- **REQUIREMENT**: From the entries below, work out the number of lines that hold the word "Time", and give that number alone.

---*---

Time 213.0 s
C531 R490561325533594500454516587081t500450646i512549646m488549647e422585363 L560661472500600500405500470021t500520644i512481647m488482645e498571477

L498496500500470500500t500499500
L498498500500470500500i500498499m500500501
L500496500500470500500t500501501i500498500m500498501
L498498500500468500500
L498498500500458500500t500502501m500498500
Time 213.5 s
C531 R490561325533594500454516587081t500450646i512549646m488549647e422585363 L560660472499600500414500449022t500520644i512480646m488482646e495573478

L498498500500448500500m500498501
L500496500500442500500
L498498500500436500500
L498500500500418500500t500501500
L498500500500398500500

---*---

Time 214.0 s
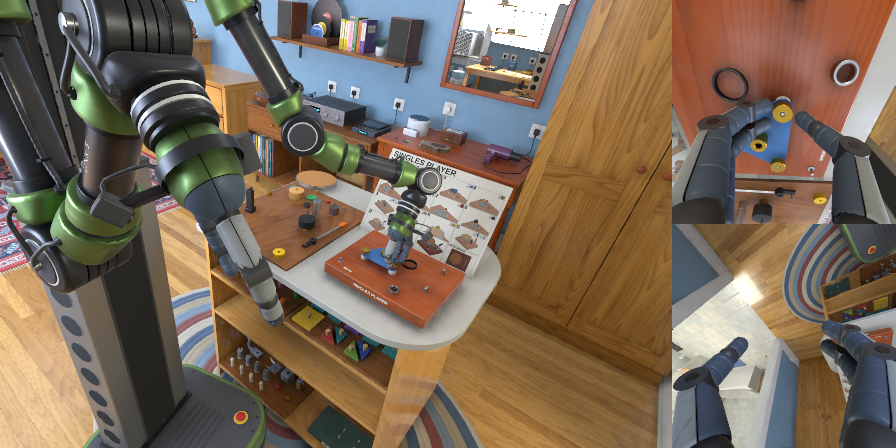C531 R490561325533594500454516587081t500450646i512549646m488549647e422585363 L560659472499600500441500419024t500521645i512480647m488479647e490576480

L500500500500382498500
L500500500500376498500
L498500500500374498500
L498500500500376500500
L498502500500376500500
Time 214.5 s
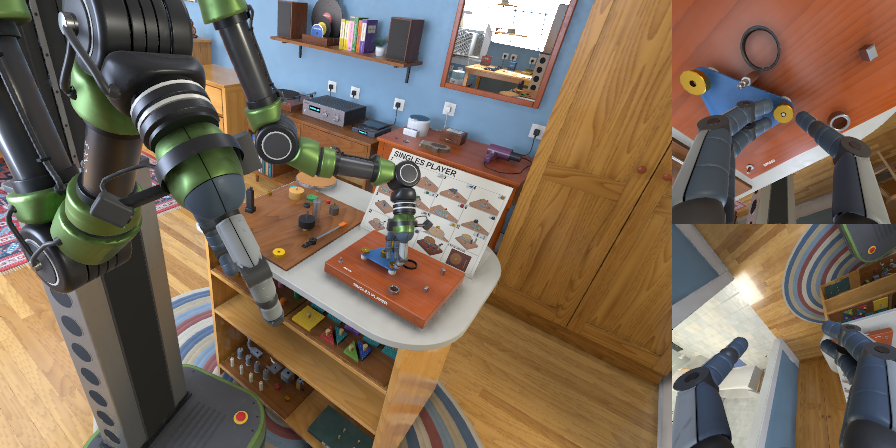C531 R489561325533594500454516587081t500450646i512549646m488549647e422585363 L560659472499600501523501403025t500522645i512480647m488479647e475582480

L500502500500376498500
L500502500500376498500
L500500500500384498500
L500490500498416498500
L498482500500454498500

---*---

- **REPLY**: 4